Au Québec, pas de Freddy Mercury ni de Magic Johnson. Jamais aucune personnalité n’a accepté de dire publiquement qu’elle était séropositive. Au cours de la prochaine année, Maria Nengeh Mensah, professeure à l’École de travail social, profitera d’un congé sabbatique pour rencontrer des personnes qui ont accepté de témoigner de leur expérience de vie avec le VIH au Canada, mais aussi en France et au Mexique. «Mon but est de comprendre les facteurs qui les poussent à faire ce témoignage», précise la chercheuse. La recherche ne se limitera pas aux entrevues sur le terrain. En fait, toute la culture du coming out, que ce soit au cinéma, au théâtre, sur Internet ou dans la littérature, sera analysée lors cette deuxième phase du projet VIHsibilité.
En cours depuis 2005 à l’Institut de recherches et d’études féministes (IREF), le projet VIHsibilité bénéficie d’une subvention du Conseil de recherches en sciences humaines et porte sur la transformation du discours médiatique à l’égard des personnes vivant avec le VIH. «La première phase du projet avait pour objectif de comprendre comment les médias écrits construisent l’image des hommes et des femmes infectés par le VIH et de voir s’il y avait eu une évolution dans le discours», explique la chercheuse. Un corpus incluant tous les articles sur le sujet parus entre 1982, moment où l’on a entendu parler de l’épidémie pour la première fois, et 2004 dans quatre quotidiens francophones (La Presse, Le Devoir, Le Soleil et Le Droit) a été constitué et analysé.
Un sujet médiatisé
«Contrairement à une croyance répandue, nos résultats montrent que les médias n’ont jamais cessé de s’intéresser au VIH et au sida, dit Maria Nengeh Mensah. En fait, ils en parlent davantage depuis l’année 2000 qu’au début de l’épidémie.» Le traitement médiatique varie toutefois en fonction des périodes de l’année (des pointes survenant dans la période précédant le 1er décembre, Journée internationale du sida, et quand des cas spectaculaires font la manchette) et en fonction du genre des personnes infectées. Alors que l’épidémie au Québec frappe davantage les hommes que les femmes, le sida, dans les journaux, apparaît davantage comme une préoccupation féminine.
«Même si cette tendance à parler des femmes peut dénoter une volonté de ne pas stigmatiser les hommes, on craint dans certains groupes gais que cela ne mine les efforts de prévention auprès des jeunes hommes, qui ont d’ailleurs tendance à adopter des comportements très peu sécuritaires en regard du sida», signale la chercheuse. Quand les médias abordent la question du VIH du point de vue des hommes, c’est souvent dans un contexte de délinquance ou de criminalité, alors que les femmes sont davantage associées à l’organisation communautaire et au militantisme.
Sensibiliser les journalistes
Le 22 février dernier, une journée d’étude a permis de réunir une trentaine de personnes issues des milieux de la recherche et communautaires.
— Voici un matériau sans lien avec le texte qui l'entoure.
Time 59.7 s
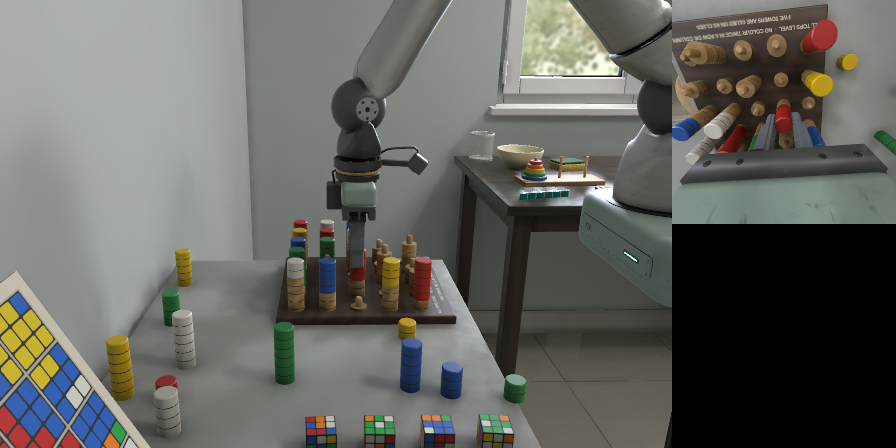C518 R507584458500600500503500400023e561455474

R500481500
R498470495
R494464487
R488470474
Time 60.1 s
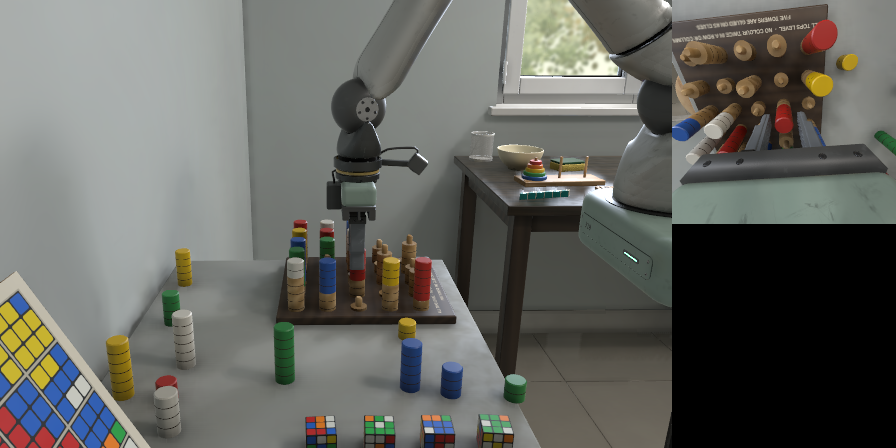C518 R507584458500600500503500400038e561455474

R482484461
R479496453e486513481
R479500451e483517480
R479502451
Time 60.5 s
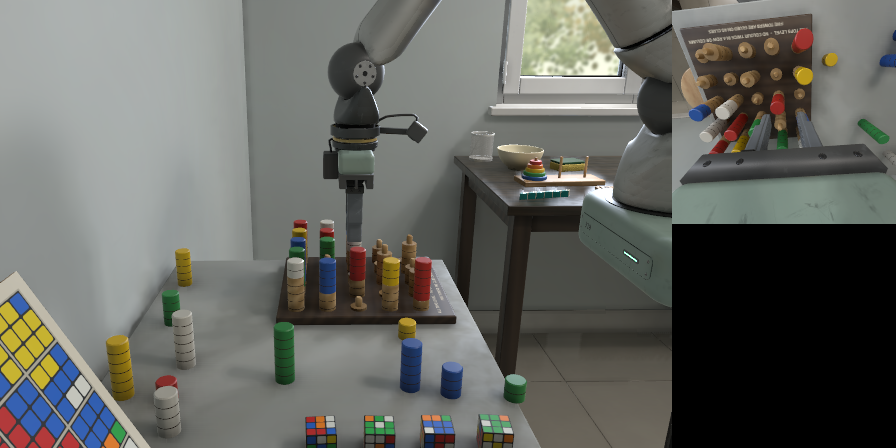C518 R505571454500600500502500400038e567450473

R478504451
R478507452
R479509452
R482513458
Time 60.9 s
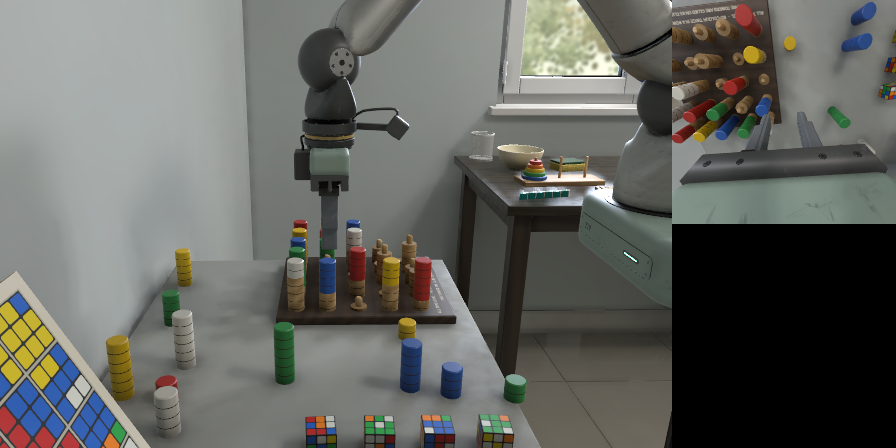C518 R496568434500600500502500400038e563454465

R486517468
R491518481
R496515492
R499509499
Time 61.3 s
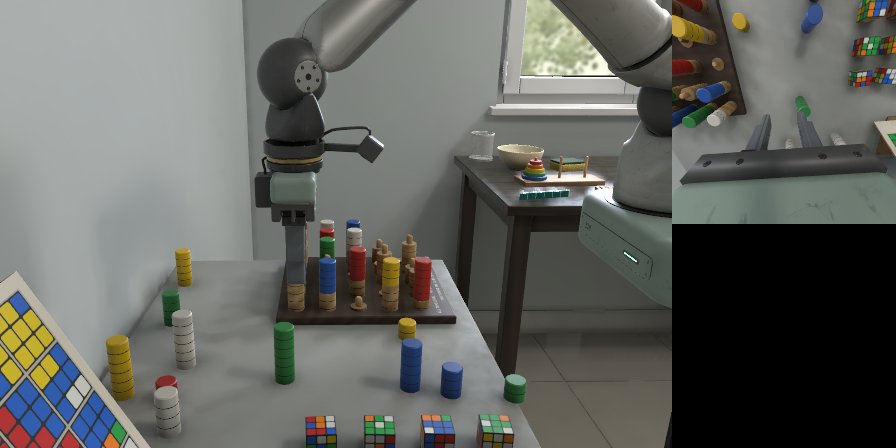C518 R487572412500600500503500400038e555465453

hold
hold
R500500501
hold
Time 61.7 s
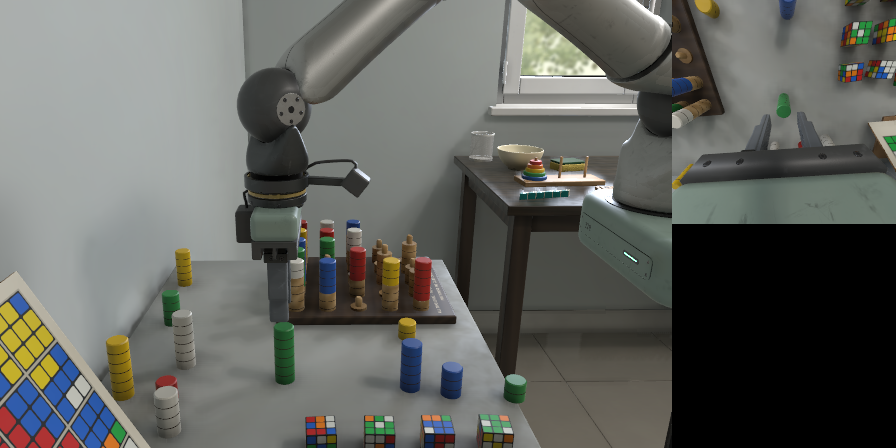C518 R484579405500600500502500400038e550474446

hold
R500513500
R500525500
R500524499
Le but de la journée était d’ouvrir le débat sur la visibilité médiatique des personnes vivant avec le VIH et d’identifier des pistes de solution aux problèmes soulevés. Parmi les solutions envisagées, il a été proposé de sensibiliser les journalistes à la réalité des personnes séropositives et de mieux accompagner celles qui acceptent de témoigner dans les médias. «Cette rétroaction avec la communauté, que nous avions aussi consultée pour formuler nos questions de recherche, a donné beaucoup de vitalité au projet VIHsibilité», souligne Maria Nengeh Mensah.
La deuxième phase du projet découle des enjeux soulevés lors de la première et permettra d’élargir la perspective afin d’inclure les médias non journalistiques. «Il ne s’agit plus seulement d’analyser le discours, mais de comprendre la culture médiatique entourant le VIH», explique la chercheuse.